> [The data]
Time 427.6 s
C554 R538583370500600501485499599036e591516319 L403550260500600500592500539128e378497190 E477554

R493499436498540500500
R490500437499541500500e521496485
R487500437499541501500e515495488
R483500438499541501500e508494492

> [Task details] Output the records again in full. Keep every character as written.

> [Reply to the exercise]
Time 427.6 s
C554 R538583370500600501485499599036e591516319 L403550260500600500592500539128e378497190 E477554

R493499436498540500500
R490500437499541500500e521496485
R487500437499541501500e515495488
R483500438499541501500e508494492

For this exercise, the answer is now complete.